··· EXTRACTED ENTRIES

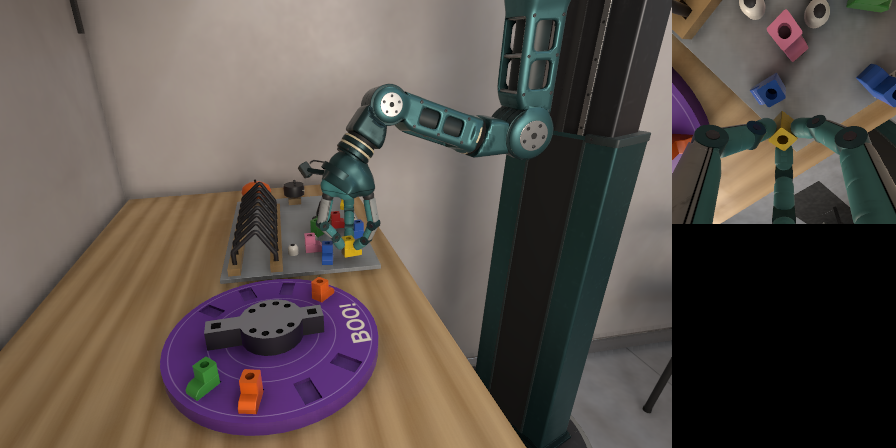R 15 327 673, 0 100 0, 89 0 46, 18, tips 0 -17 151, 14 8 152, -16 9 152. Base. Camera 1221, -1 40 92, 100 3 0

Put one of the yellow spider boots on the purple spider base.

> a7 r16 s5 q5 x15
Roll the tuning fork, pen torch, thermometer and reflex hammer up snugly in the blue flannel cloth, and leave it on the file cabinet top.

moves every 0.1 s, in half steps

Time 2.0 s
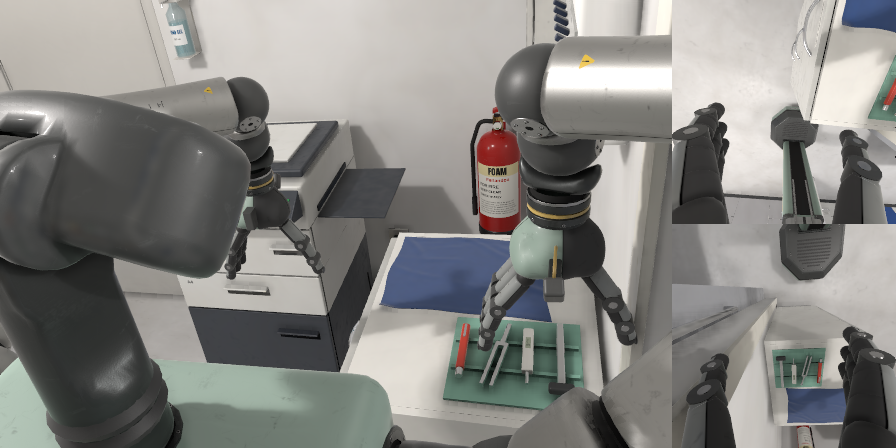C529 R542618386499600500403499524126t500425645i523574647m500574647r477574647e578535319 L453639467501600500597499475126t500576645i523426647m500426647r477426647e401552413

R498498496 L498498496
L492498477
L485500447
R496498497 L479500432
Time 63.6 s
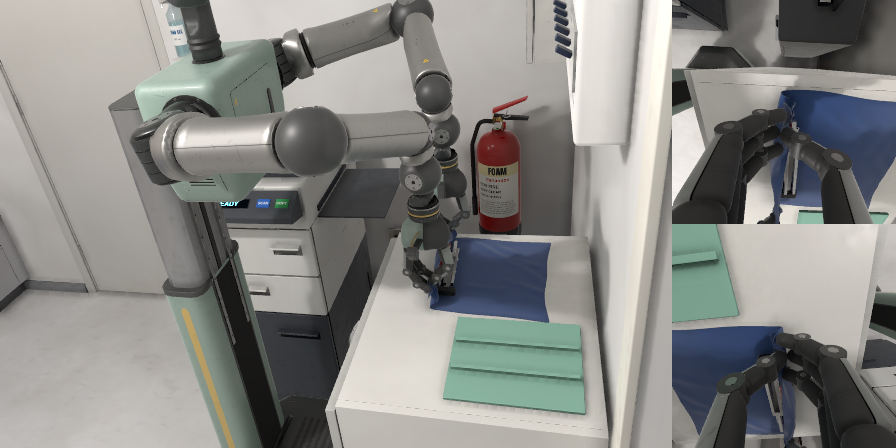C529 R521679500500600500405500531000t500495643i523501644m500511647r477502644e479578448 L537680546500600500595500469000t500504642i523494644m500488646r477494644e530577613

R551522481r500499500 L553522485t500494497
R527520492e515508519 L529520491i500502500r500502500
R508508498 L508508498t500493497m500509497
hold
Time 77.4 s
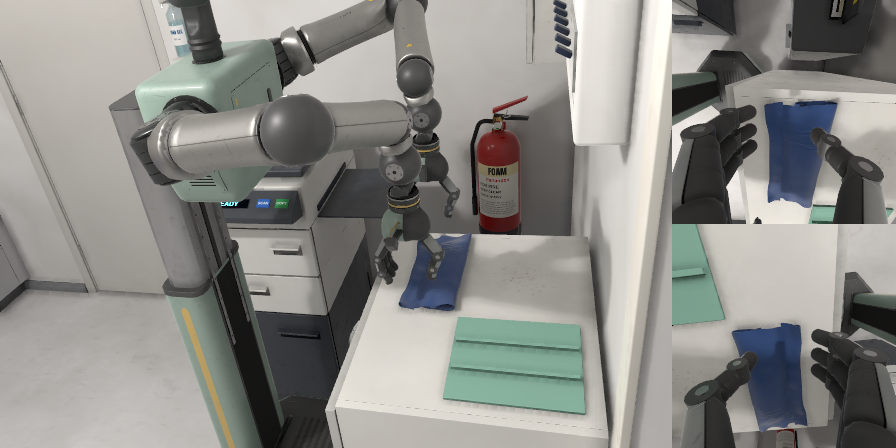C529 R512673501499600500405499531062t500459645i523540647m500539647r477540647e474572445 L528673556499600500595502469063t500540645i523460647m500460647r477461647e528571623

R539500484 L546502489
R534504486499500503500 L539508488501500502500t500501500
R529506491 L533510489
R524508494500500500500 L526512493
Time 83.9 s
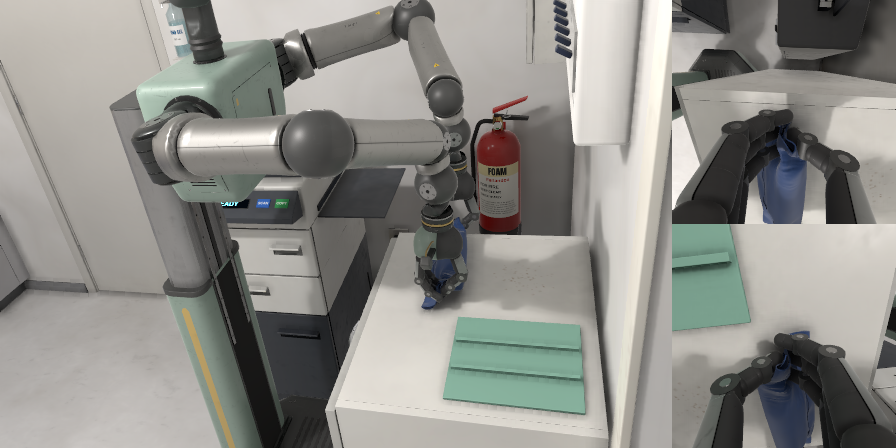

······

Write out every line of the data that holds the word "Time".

Time 2.0 s
Time 63.6 s
Time 77.4 s
Time 83.9 s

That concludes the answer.